Moon Threads, Part Two

A short story written and illustrated by Zoe Berkebile

If you missed Moon Threads, Part One, click here.

The child had heard the faerie stories, and she was nearly as fascinated by them as the stories of the sky beings that called out to her: the Moon Queen the star-princesses shining in gowns of spun moonlight, twinkling lords and ladies turning in their elaborate dance. All the children eagerly waited for the old woman and her stories, but that child most of all, for she had decided she was, herself, a being in those stories, and if she heard just what held her to the Earth, she might be released from it, and return once more to the skies or to Faerie, whichever it may be.

And years passed, and every so often on a night so dark it seemed stars and moon had been blown out like candles, the old woman came and shared stories of the things she had heard or seen, or fantastical things she couldn’t have possibly heard or seen, yet claimed to have all the same. The child was no longer quite a child anymore, nor the other children; and some had left for the vast and strange world, while others had stayed in the village, in all they knew. The child – but she was a young woman now – had stayed, even though she wanted to go…once, at least, she heard the story she was looking for, listening for, waiting for on moonless nights…

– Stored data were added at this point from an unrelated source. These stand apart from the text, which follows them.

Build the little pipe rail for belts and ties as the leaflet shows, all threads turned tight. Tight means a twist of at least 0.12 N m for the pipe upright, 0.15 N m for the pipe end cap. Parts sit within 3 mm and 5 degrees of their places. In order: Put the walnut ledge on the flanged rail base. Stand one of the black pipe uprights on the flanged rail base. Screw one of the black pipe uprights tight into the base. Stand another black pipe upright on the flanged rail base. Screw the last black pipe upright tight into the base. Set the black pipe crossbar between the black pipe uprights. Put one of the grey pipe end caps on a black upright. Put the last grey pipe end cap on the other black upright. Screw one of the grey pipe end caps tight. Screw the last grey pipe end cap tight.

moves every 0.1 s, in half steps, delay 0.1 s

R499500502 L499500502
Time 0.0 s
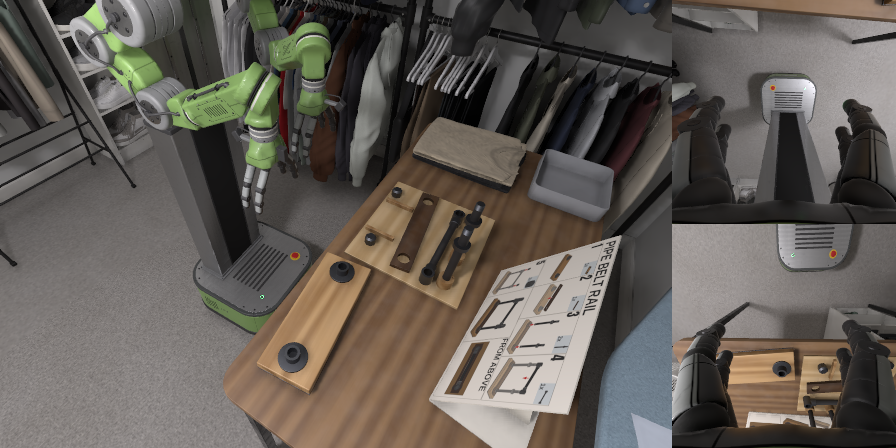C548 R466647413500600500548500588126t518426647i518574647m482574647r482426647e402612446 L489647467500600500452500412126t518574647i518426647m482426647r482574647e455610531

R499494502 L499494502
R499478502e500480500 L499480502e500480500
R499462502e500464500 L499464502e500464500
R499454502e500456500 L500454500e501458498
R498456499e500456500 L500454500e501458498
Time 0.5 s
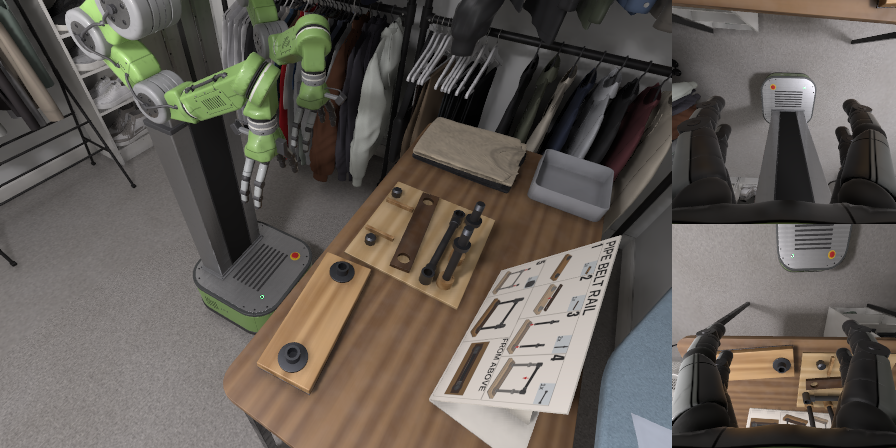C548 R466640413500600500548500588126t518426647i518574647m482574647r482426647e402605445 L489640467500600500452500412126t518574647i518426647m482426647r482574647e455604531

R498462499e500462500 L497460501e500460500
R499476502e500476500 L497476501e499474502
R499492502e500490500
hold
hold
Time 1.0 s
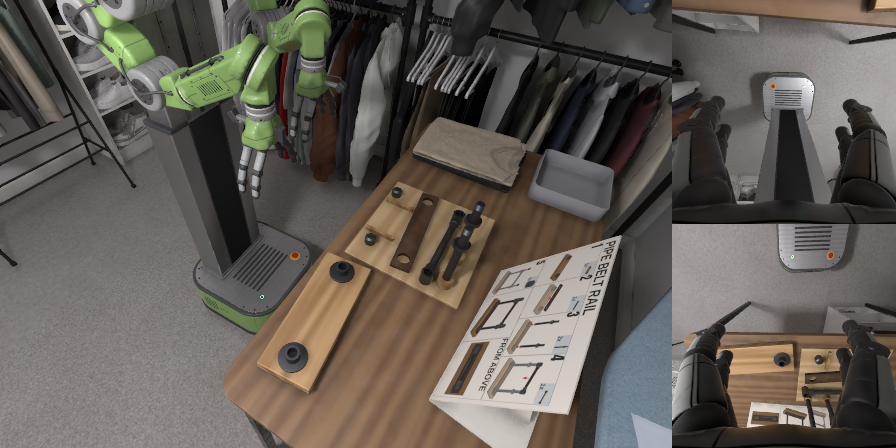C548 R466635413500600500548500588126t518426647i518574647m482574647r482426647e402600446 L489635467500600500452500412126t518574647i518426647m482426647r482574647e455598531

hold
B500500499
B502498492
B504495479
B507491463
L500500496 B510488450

Once she was losing hope, thinking perhaps it was a tale that would never reach her ears, it did. The old woman had come with her stories, her hair of moon threads enough moon for them all, glinting silver and gold in the flickering light of the fire, and told the story of the shooting star, the changeling-star, who the Moon Queen had lost to the human world.

“And she looks for her in the night,” the storyteller said. “She searches for her among the human children during the new moon, when you cannot see her and the sky will be full of stars welcoming them back, and they will fly home on the wings of night, climbing like spiders on moonlight threads.”

Now it was the young woman with the silver eyes like a pair of stars who gasped, “That’s it! That’s it!”

The whole world was in focus now beneath her silver gaze, and she looked on everything anew. The others listening to the story, the others who were present, later would recall that her eyes had seemed to glow, her hair floated with an otherworldly lightness, like it was underwater. They claimed her feet barely brushed the ground, as if gravity held her no more.

She looked with a new perspective on the world, the woods and the houses of the village, the children listening to the story and now gazing with wonder at her, the villagers who backed up with wide eyes, the storyteller, the old woman, with hair like threads of moonlight, who did not seem much surprised.

“You!” she said, and the Moon Queen smiled, for that was who the old woman was. And her hair like threads of moonlight shone strange dream-colors, and her eyes grew brighter like a faerie’s glamour being stripped away. She was no longer the same weary human traveller she had seemed to be before, and the glint of magic that was hidden in her laughing eyes spread across them both.

Now it was the villagers’ turn to gasp as mother and daughter, moon and star, held hands and floated up into the sky, and stars and moon appeared as though waking from a long sleep.

At the edge of the wood, a spider looked on, weaving a web of moon threads.